Qwen multimodal models developed by Alibaba Cloud offer advanced capabilities in image and video generation. These models excel at creating high-quality visual content from text descriptions with a strong understanding of both Chinese and English prompts.
LoRA-ready Image Editing & Generation
- qwen-image/edit-plus-lora
Advanced image editing model with LoRA support, enabling precise style transfer, character customization, and high-fidelity local edits driven by text prompts.
- qwen-image/edit-lora
Lightweight edit model for LoRA-based style and character control, ideal for quick retouching, outfit changes, and consistent persona updates.
- qwen-image/text-to-image-lora
LoRA-enabled text-to-image generation that supports custom styles and characters while keeping strong prompt adherence and clean composition.
- jib-mix-qwen-image/text-to-image-lora
Mixed-style LoRA T2I model tuned for vivid anime and illustration aesthetics, combining sharp linework with rich color and expressive characters.
- qwen-image-lora-trainer
Training endpoint for building your own Qwen Image LoRA adapters from reference images, enabling personalized styles and characters across all LoRA-capable Qwen models.
Base Image Editing
- qwen-image/edit-plus
Enhanced image editing model for high-quality global and local edits, improving lighting, realism, and detail while preserving subject identity.
- qwen-image/edit
General-purpose edit model for everyday photo and artwork adjustments—ideal for quick fixes, background tweaks, and light retouching.

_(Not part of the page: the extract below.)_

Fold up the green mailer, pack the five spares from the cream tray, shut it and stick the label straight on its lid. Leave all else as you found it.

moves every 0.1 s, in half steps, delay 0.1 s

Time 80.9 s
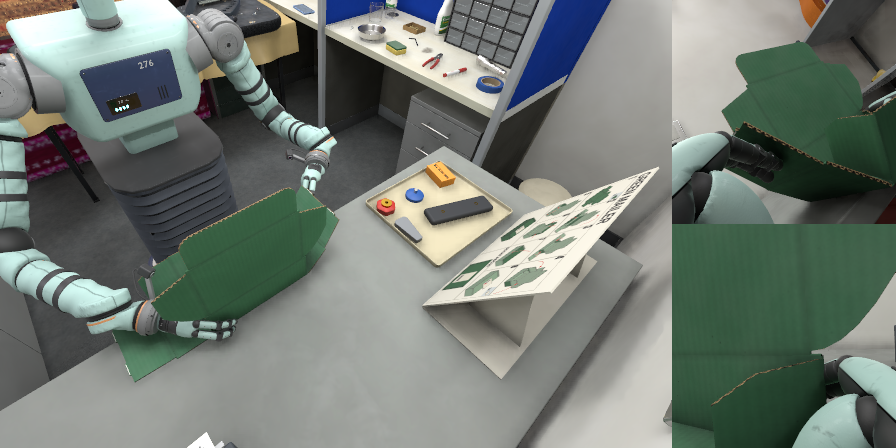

Base Text-to-Image Generation
- qwen-image/text-to-image
Core T2I model that generates clean, realistic images from text prompts, suitable for product shots, portraits, and general creative use.

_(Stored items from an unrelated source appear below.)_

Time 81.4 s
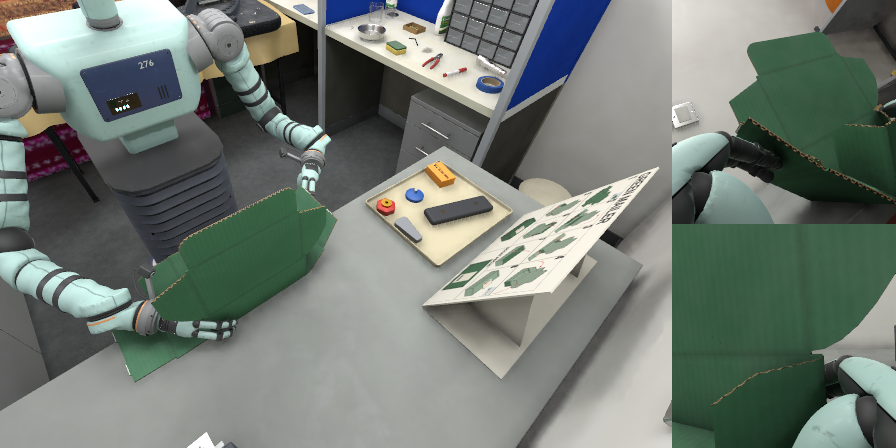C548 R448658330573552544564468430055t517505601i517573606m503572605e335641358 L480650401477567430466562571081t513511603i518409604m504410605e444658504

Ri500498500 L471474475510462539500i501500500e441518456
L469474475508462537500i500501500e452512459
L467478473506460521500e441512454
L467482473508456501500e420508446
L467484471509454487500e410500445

- jib-mix-qwen-image/text-to-image
Stylized T2I variant blending anime and illustration styles, producing vibrant, character-focused art with strong visual appeal.
Utilities & Audio
- qwen-image/translate
Image translation utility that reads charts, UI screenshots, and text-heavy graphics, then outputs translated content while preserving layout semantics.
- qwen3-tts-flash
Fast text-to-speech model for natural-sounding voice previews, optimized for low latency in assistants, demos, and real-time applications.